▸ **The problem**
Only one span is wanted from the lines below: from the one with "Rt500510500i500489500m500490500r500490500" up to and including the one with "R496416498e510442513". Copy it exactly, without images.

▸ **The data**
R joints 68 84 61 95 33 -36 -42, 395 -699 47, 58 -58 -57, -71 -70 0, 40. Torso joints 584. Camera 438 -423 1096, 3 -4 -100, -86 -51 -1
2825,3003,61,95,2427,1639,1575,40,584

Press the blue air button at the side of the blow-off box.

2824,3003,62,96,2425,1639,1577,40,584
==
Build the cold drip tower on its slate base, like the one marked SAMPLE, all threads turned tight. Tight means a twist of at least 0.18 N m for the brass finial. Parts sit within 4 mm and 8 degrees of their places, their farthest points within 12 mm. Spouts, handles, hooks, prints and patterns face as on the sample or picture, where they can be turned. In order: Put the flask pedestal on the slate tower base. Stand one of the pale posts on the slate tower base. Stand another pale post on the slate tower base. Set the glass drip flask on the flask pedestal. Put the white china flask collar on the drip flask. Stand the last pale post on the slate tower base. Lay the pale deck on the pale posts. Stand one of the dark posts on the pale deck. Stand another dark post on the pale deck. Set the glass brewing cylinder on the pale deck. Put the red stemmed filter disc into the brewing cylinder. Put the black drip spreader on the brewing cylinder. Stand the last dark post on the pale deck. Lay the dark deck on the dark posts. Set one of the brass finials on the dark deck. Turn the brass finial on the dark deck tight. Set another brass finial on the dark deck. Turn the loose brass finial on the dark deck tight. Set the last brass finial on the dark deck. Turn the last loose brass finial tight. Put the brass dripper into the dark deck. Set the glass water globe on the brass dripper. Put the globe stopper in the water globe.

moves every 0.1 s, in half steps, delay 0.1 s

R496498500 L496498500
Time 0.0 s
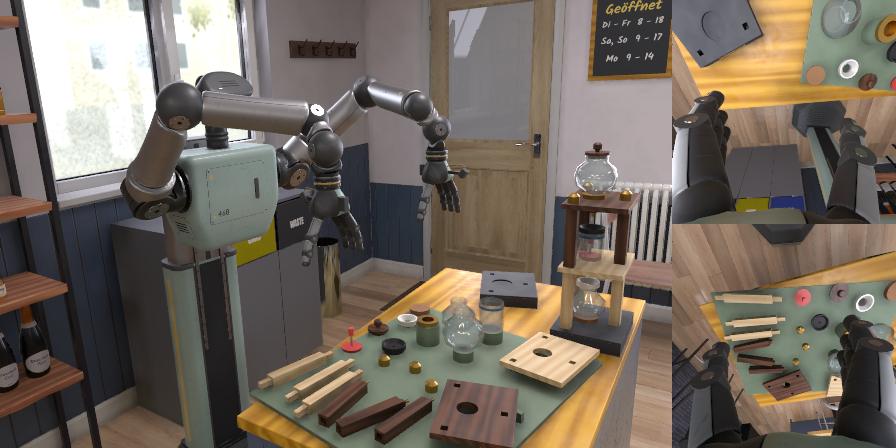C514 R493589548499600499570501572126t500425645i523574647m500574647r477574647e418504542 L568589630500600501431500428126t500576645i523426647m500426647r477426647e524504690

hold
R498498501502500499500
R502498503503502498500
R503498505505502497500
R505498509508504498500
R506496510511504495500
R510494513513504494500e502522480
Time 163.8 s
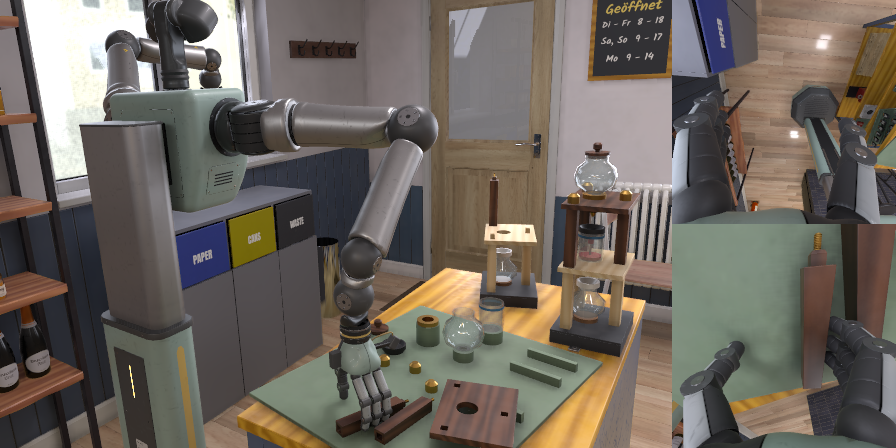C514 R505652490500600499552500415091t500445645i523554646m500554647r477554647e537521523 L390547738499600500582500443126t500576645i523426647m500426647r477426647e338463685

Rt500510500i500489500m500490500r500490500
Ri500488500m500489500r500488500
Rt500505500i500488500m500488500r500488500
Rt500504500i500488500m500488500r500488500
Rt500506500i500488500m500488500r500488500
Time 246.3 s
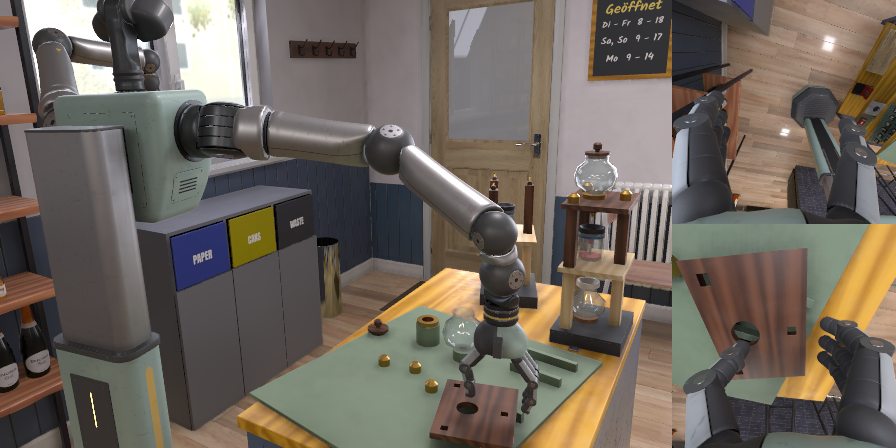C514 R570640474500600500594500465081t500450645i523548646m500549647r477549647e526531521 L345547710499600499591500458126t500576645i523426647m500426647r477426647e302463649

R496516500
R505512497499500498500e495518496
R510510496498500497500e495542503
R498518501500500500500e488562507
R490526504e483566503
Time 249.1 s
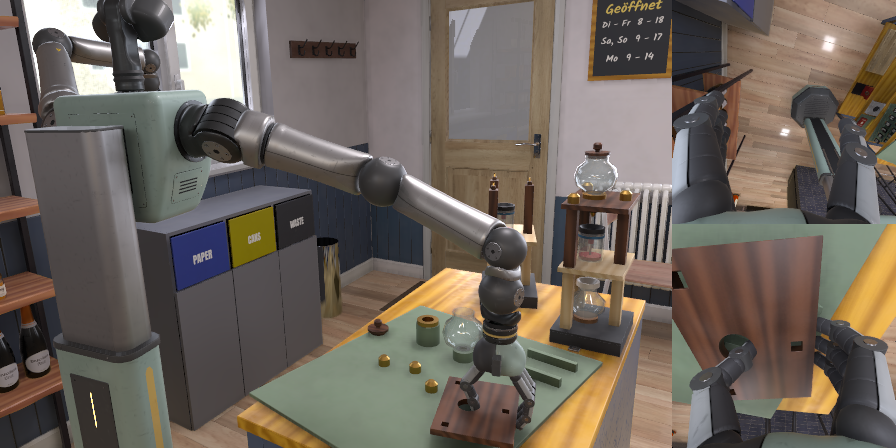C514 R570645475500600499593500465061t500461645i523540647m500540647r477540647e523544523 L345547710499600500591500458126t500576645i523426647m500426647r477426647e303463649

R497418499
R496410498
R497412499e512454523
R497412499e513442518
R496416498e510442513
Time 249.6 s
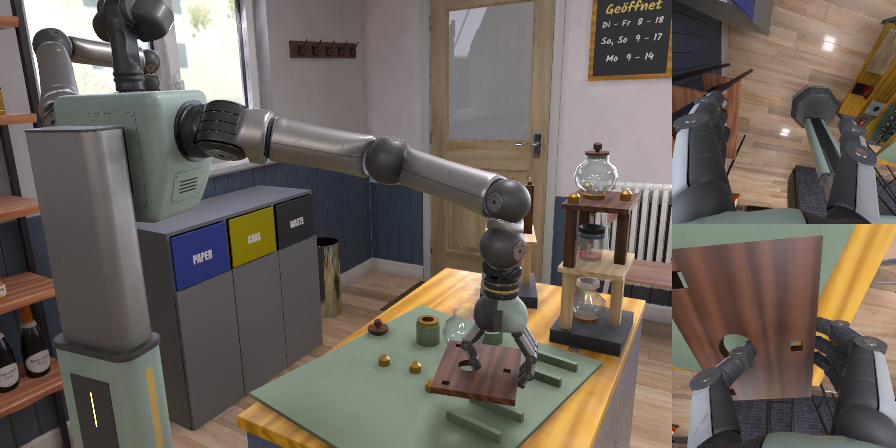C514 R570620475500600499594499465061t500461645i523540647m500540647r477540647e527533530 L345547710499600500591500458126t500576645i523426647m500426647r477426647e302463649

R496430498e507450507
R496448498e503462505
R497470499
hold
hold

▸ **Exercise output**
Rt500510500i500489500m500490500r500490500
Ri500488500m500489500r500488500
Rt500505500i500488500m500488500r500488500
Rt500504500i500488500m500488500r500488500
Rt500506500i500488500m500488500r500488500
Time 246.3 s
C514 R570640474500600500594500465081t500450645i523548646m500549647r477549647e526531521 L345547710499600499591500458126t500576645i523426647m500426647r477426647e302463649

R496516500
R505512497499500498500e495518496
R510510496498500497500e495542503
R498518501500500500500e488562507
R490526504e483566503
Time 249.1 s
C514 R570645475500600499593500465061t500461645i523540647m500540647r477540647e523544523 L345547710499600500591500458126t500576645i523426647m500426647r477426647e303463649

R497418499
R496410498
R497412499e512454523
R497412499e513442518
R496416498e510442513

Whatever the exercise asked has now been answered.